Gross’ teaching strategy is slightly better than Elizabeth Neilson’s, who teaches at the Twin Cities Academy in Minnesota and used “Coriolanus” to discuss Marxist theory with her students.
Responding to the claim that Shakespeare’s works are “universal” and worthy of being taught, Jeffrey Austin, the head of the English department at Skyline High School in Michigan, said teachers must challenge the “whiteness” of that statement.
To Austin, if teachers wish to address the complex themes traditionally covered in canonical works, they can look to contemporary voices that offer a perspective that is not limited to dominant identities and values.

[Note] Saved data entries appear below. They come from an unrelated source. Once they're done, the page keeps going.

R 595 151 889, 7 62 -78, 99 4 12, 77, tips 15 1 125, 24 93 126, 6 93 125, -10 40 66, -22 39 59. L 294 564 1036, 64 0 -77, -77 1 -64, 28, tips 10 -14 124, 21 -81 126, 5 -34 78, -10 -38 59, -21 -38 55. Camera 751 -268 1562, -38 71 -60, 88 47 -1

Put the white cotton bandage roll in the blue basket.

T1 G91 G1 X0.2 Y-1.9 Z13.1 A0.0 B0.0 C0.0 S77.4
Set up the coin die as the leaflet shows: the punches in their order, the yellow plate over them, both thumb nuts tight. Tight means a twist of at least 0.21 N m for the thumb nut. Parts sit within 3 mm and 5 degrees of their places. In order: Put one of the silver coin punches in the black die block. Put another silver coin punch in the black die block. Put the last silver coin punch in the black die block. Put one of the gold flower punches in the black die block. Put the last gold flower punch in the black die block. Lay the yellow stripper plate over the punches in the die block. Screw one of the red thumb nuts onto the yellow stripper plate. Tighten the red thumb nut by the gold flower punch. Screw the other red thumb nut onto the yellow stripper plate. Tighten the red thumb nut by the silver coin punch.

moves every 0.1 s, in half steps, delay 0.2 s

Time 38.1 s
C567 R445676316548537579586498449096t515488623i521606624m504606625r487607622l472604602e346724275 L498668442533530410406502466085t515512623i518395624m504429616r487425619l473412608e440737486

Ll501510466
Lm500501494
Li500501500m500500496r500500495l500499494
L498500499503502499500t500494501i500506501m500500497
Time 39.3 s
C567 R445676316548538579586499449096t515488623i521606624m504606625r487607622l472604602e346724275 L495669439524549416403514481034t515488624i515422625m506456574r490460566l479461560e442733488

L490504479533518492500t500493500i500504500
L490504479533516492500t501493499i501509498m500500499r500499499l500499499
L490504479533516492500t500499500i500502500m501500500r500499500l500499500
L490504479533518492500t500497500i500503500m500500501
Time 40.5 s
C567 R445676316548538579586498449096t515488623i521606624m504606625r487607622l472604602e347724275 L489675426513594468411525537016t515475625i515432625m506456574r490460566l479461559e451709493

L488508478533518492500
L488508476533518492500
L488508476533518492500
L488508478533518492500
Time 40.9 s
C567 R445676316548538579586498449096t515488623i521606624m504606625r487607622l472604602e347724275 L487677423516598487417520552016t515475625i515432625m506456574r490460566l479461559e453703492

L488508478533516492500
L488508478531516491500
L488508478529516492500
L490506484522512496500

“There is nothing to be gained from Shakespeare that couldn’t be gotten from exploring the works of other authors,” Austin said. “It’s worth pushing back against the idea that somehow Shakespeare stands alone as a solitary genius when every culture has transcendent writers that don’t get included in our curriculum or classroom libraries.”
Still, defenders of the Bard argue that those who are trying to push him out of the curriculum have misunderstood his work and universal commentaries on human nature.

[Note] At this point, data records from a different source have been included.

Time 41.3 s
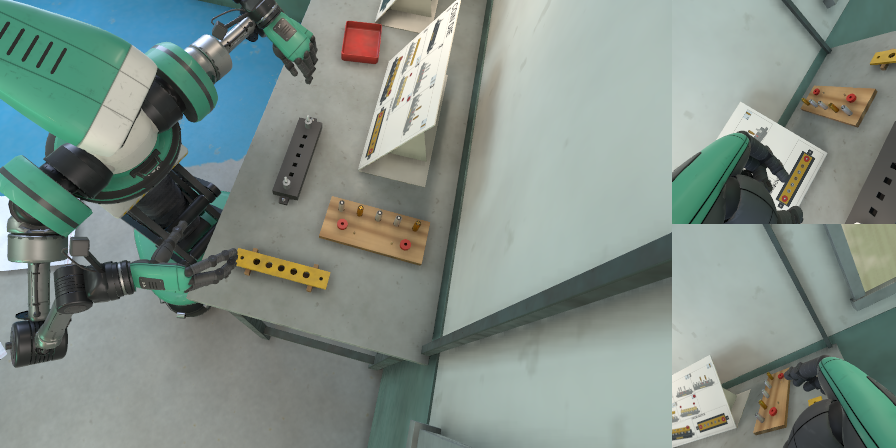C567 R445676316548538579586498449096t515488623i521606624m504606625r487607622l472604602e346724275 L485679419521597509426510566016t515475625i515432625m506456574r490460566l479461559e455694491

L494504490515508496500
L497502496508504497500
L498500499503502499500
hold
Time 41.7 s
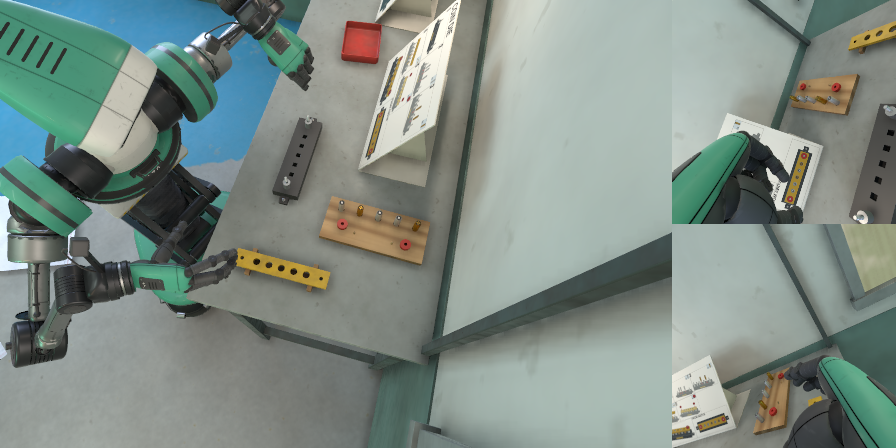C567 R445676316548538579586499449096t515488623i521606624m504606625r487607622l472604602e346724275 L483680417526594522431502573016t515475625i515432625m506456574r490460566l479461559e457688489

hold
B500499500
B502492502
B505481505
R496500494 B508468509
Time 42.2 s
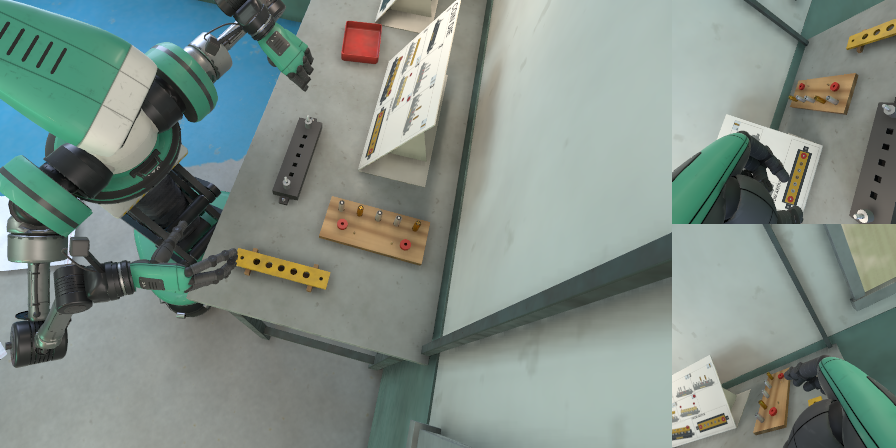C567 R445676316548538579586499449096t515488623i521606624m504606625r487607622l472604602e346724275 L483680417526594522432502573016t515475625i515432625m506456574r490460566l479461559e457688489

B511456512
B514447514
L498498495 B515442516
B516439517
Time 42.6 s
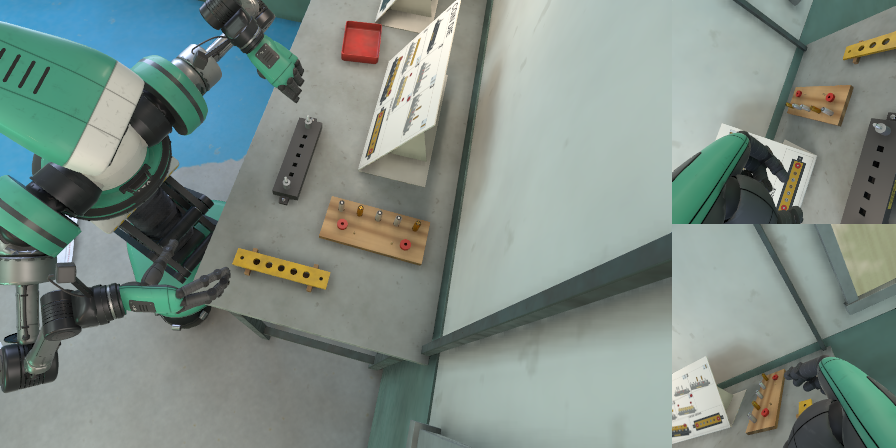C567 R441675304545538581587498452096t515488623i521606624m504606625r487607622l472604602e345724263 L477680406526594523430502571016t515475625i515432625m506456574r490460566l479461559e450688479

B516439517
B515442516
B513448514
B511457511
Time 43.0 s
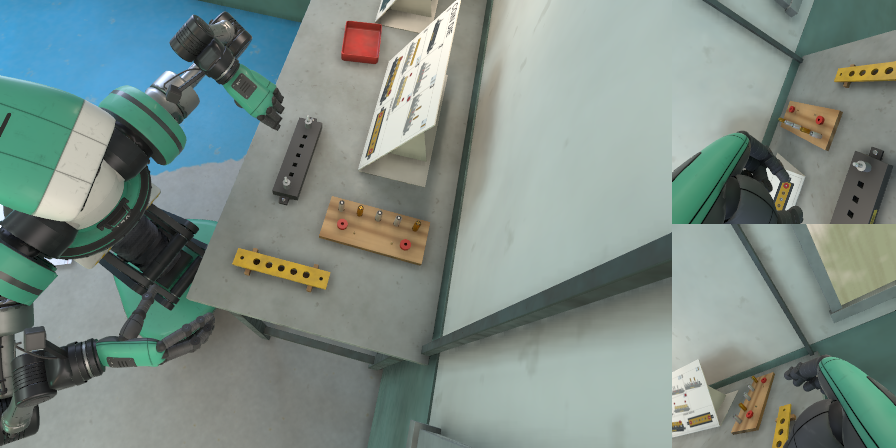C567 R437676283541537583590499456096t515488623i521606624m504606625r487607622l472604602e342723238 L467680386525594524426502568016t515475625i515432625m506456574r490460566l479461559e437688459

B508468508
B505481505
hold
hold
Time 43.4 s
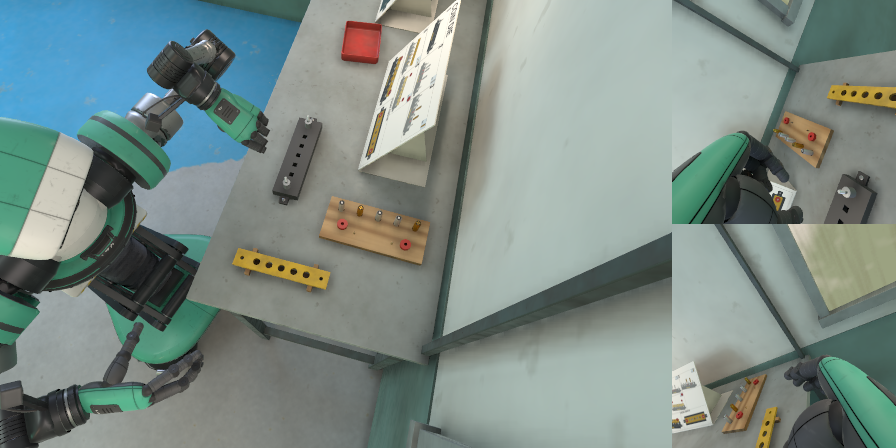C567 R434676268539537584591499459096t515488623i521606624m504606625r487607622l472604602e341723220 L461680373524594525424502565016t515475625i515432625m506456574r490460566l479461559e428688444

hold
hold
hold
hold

“Elizabethan England was notorious for its anti-Semitism, with popular and high culture alike portraying Jews in the most demeaning and demonizing ways, but Shakespeare gave us the fully human Shylock, frankly portrayed as the repeated object of the rich Antonio’s foul treatment,” literature professor Terrell L. Tebbetts of Lyon College said in a statement to The Western Journal.
“And he gave us Othello, a Black man betrayed by a white man. Yes, Shakespeare was white, but he portrayed persecution and betrayal of those ‘othered’ by white men who make their the ‘Others’ what they are and then blame and punish them for being as they are,” he said. “He clearly despised racism as fully as any of those in our time who want to ‘cancel’ the Renaissance world’s strongest anti-racist.”
While the intentions of “anti-racist” teachers may be pure, their actions are likely to do children more harm than good.
Teaching modern texts alongside or instead of Shakespeare reduces students’ perspectives to the ideas and vernacular of the present day. It suppresses the voices of the past that still have something to teach the current world, and it pushes the assumption that the present society is morally superior to that of the past.
The students subjected to the campaign to purge Shakespeare from English curricula will suffer a limited understanding of their past and present world.
In the end, the teachers responsible for students’ education will deprive them of the ability to dissect intricate literature accurately.